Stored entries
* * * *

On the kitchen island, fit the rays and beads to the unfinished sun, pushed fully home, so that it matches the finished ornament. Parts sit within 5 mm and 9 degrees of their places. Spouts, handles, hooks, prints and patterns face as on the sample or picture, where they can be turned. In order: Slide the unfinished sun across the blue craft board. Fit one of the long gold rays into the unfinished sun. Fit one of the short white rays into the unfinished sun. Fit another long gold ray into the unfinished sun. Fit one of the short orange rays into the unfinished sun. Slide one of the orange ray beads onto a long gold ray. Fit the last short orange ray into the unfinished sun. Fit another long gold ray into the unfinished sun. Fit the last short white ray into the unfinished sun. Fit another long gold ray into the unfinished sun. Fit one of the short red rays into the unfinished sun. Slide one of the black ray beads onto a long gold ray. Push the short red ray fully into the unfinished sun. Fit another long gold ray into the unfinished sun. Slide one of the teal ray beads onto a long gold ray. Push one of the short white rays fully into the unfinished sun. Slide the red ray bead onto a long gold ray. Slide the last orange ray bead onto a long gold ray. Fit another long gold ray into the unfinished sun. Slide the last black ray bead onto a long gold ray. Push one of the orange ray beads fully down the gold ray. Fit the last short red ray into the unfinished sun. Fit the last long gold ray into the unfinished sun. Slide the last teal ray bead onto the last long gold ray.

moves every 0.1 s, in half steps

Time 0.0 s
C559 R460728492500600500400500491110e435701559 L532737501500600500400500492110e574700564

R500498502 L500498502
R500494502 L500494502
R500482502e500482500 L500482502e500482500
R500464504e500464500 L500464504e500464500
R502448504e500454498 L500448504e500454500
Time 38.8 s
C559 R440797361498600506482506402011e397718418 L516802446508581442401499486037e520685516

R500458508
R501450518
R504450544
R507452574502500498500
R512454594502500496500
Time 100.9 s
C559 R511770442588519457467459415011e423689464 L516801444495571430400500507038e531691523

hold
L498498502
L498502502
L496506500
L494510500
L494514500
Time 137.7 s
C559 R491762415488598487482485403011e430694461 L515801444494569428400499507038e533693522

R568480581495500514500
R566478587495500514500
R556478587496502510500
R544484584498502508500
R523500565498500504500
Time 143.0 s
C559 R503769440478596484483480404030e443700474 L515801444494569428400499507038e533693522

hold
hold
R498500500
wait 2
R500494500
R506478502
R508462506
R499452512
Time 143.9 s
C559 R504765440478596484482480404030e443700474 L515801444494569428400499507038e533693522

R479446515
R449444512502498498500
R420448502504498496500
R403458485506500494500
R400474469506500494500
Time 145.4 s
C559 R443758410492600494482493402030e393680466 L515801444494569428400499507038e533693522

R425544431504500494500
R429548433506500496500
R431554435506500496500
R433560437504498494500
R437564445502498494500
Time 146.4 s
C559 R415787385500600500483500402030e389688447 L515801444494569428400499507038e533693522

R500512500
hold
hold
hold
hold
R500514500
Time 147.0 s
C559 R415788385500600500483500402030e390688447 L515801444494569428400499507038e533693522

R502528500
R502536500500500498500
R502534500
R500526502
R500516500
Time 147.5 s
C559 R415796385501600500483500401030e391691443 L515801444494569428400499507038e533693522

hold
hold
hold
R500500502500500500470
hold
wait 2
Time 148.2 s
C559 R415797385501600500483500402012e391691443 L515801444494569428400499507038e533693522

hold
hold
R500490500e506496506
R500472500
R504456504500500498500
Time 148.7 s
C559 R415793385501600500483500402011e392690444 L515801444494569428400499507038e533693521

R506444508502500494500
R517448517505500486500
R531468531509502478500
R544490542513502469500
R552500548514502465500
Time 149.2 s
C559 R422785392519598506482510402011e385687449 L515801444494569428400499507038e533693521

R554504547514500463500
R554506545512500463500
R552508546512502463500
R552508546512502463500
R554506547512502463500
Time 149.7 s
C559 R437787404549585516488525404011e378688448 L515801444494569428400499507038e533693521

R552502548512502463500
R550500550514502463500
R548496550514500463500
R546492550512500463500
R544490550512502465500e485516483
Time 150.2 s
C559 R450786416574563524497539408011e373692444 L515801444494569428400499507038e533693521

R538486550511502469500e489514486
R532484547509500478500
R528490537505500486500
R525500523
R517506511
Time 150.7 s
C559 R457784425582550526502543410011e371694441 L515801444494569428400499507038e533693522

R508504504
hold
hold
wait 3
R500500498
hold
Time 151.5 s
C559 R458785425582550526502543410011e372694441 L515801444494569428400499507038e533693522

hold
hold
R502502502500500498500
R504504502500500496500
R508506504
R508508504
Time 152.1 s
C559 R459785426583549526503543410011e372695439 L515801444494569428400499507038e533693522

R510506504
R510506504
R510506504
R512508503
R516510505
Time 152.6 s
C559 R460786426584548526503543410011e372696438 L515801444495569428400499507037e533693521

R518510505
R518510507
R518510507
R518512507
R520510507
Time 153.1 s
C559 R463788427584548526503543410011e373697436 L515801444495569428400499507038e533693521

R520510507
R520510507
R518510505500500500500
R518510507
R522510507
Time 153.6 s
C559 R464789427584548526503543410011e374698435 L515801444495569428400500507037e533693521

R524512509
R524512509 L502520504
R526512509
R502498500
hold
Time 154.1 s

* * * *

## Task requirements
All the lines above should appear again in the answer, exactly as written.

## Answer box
On the kitchen island, fit the rays and beads to the unfinished sun, pushed fully home, so that it matches the finished ornament. Parts sit within 5 mm and 9 degrees of their places. Spouts, handles, hooks, prints and patterns face as on the sample or picture, where they can be turned. In order: Slide the unfinished sun across the blue craft board. Fit one of the long gold rays into the unfinished sun. Fit one of the short white rays into the unfinished sun. Fit another long gold ray into the unfinished sun. Fit one of the short orange rays into the unfinished sun. Slide one of the orange ray beads onto a long gold ray. Fit the last short orange ray into the unfinished sun. Fit another long gold ray into the unfinished sun. Fit the last short white ray into the unfinished sun. Fit another long gold ray into the unfinished sun. Fit one of the short red rays into the unfinished sun. Slide one of the black ray beads onto a long gold ray. Push the short red ray fully into the unfinished sun. Fit another long gold ray into the unfinished sun. Slide one of the teal ray beads onto a long gold ray. Push one of the short white rays fully into the unfinished sun. Slide the red ray bead onto a long gold ray. Slide the last orange ray bead onto a long gold ray. Fit another long gold ray into the unfinished sun. Slide the last black ray bead onto a long gold ray. Push one of the orange ray beads fully down the gold ray. Fit the last short red ray into the unfinished sun. Fit the last long gold ray into the unfinished sun. Slide the last teal ray bead onto the last long gold ray.

moves every 0.1 s, in half steps

Time 0.0 s
C559 R460728492500600500400500491110e435701559 L532737501500600500400500492110e574700564

R500498502 L500498502
R500494502 L500494502
R500482502e500482500 L500482502e500482500
R500464504e500464500 L500464504e500464500
R502448504e500454498 L500448504e500454500
Time 38.8 s
C559 R440797361498600506482506402011e397718418 L516802446508581442401499486037e520685516

R500458508
R501450518
R504450544
R507452574502500498500
R512454594502500496500
Time 100.9 s
C559 R511770442588519457467459415011e423689464 L516801444495571430400500507038e531691523

hold
L498498502
L498502502
L496506500
L494510500
L494514500
Time 137.7 s
C559 R491762415488598487482485403011e430694461 L515801444494569428400499507038e533693522

R568480581495500514500
R566478587495500514500
R556478587496502510500
R544484584498502508500
R523500565498500504500
Time 143.0 s
C559 R503769440478596484483480404030e443700474 L515801444494569428400499507038e533693522

hold
hold
R498500500
wait 2
R500494500
R506478502
R508462506
R499452512
Time 143.9 s
C559 R504765440478596484482480404030e443700474 L515801444494569428400499507038e533693522

R479446515
R449444512502498498500
R420448502504498496500
R403458485506500494500
R400474469506500494500
Time 145.4 s
C559 R443758410492600494482493402030e393680466 L515801444494569428400499507038e533693522

R425544431504500494500
R429548433506500496500
R431554435506500496500
R433560437504498494500
R437564445502498494500
Time 146.4 s
C559 R415787385500600500483500402030e389688447 L515801444494569428400499507038e533693522

R500512500
hold
hold
hold
hold
R500514500
Time 147.0 s
C559 R415788385500600500483500402030e390688447 L515801444494569428400499507038e533693522

R502528500
R502536500500500498500
R502534500
R500526502
R500516500
Time 147.5 s
C559 R415796385501600500483500401030e391691443 L515801444494569428400499507038e533693522

hold
hold
hold
R500500502500500500470
hold
wait 2
Time 148.2 s
C559 R415797385501600500483500402012e391691443 L515801444494569428400499507038e533693522

hold
hold
R500490500e506496506
R500472500
R504456504500500498500
Time 148.7 s
C559 R415793385501600500483500402011e392690444 L515801444494569428400499507038e533693521

R506444508502500494500
R517448517505500486500
R531468531509502478500
R544490542513502469500
R552500548514502465500
Time 149.2 s
C559 R422785392519598506482510402011e385687449 L515801444494569428400499507038e533693521

R554504547514500463500
R554506545512500463500
R552508546512502463500
R552508546512502463500
R554506547512502463500
Time 149.7 s
C559 R437787404549585516488525404011e378688448 L515801444494569428400499507038e533693521

R552502548512502463500
R550500550514502463500
R548496550514500463500
R546492550512500463500
R544490550512502465500e485516483
Time 150.2 s
C559 R450786416574563524497539408011e373692444 L515801444494569428400499507038e533693521

R538486550511502469500e489514486
R532484547509500478500
R528490537505500486500
R525500523
R517506511
Time 150.7 s
C559 R457784425582550526502543410011e371694441 L515801444494569428400499507038e533693522

R508504504
hold
hold
wait 3
R500500498
hold
Time 151.5 s
C559 R458785425582550526502543410011e372694441 L515801444494569428400499507038e533693522

hold
hold
R502502502500500498500
R504504502500500496500
R508506504
R508508504
Time 152.1 s
C559 R459785426583549526503543410011e372695439 L515801444494569428400499507038e533693522

R510506504
R510506504
R510506504
R512508503
R516510505
Time 152.6 s
C559 R460786426584548526503543410011e372696438 L515801444495569428400499507037e533693521

R518510505
R518510507
R518510507
R518512507
R520510507
Time 153.1 s
C559 R463788427584548526503543410011e373697436 L515801444495569428400499507038e533693521

R520510507
R520510507
R518510505500500500500
R518510507
R522510507
Time 153.6 s
C559 R464789427584548526503543410011e374698435 L515801444495569428400500507037e533693521

R524512509
R524512509 L502520504
R526512509
R502498500
hold
Time 154.1 s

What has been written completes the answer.